When you run aicrowd submit-model, the platform spins up a vLLM server for your model. You can pass a handful of --vllm.* flags to control things like max context length, dtype, batching limits, LoRA settings, and a few inference-time parameters.
But there’s one flag you must get right for Neuron hardware:
--neuron.model-type <model-type>
Why this matters (Neuron compilation in one paragraph)
AWS Inferentia/Trainium (Neuron) doesn’t run your PyTorch model “as-is” the way a typical GPU setup might. The model needs to be compiled into a Neuron-compatible artifact before it can run on the accelerator.
Because the compilation path is model-architecture-specific, the submission system needs to know which backend/architecture you’re using. Hence --neuron.model-type.
If you don’t set --neuron.model-type, the submission will default to qwen3.
Supported model types (backends)
The NxD Inference model hub currently supports architectures including: Llama (text), Llama (multimodal), Llama4, Mixtral, DBRX, Qwen2.5, Qwen3, and FLUX.1 (beta).
(For the others, the exact string is typically the obvious lowercase name, aligned to the supported architecture list above.
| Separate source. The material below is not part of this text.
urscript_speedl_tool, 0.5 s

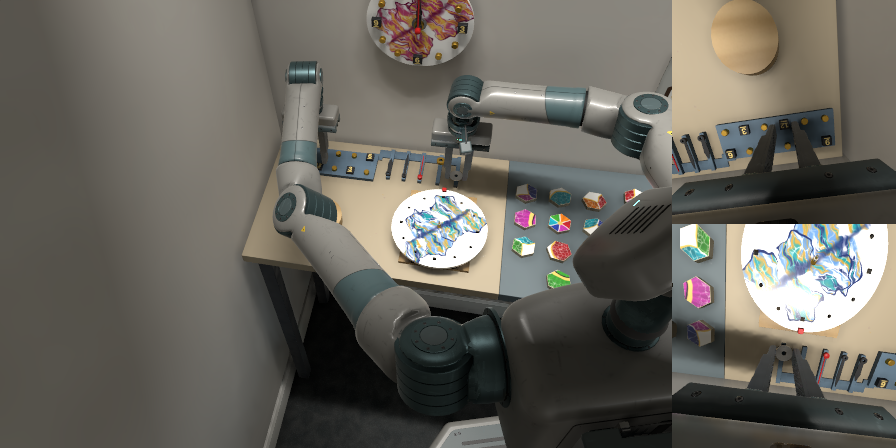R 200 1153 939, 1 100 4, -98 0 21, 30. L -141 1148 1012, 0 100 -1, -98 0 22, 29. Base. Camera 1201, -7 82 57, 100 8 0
If you’re unsure, match it to your model family—e.g., Mixtral → mixtral, Qwen3 → qwen3—because picking the wrong type can lead to compile failures or incorrect behavior.)
Supported vLLM server flags
aicrowd submit-model currently supports these vLLM arguments:
--vllm.max-model-len
--vllm.dtype
--vllm.kv-cache-dtype
--vllm.quantization
--vllm.load-format
--vllm.rope-theta
--vllm.rope-scaling
--vllm.max-num-batched-tokens
--vllm.max-num-seqs
--vllm.enforce-eager true
--vllm.enable-lora true
--vllm.lora-dtype
--vllm.lora-extra-vocab-size
--vllm.enable-prefix-caching true
--vllm-env.allow-long-max-model-len
# inference time parameters
--vllm-inference.max-tokens
Example: complete submission command
At minimum, set your repo/tag and the Neuron model type:
aicrowd submit-model \
--hf-repo <repo> \
--hf-repo-tag <branch/tag> \
--neuron.model-type llama
Or, for DBRX:
aicrowd submit-model \
--hf-repo <repo> \
--hf-repo-tag <branch/tag> \
--neuron.model-type dbrx
If you need tighter control over serving behavior, add the relevant --vllm.* flags on the same command.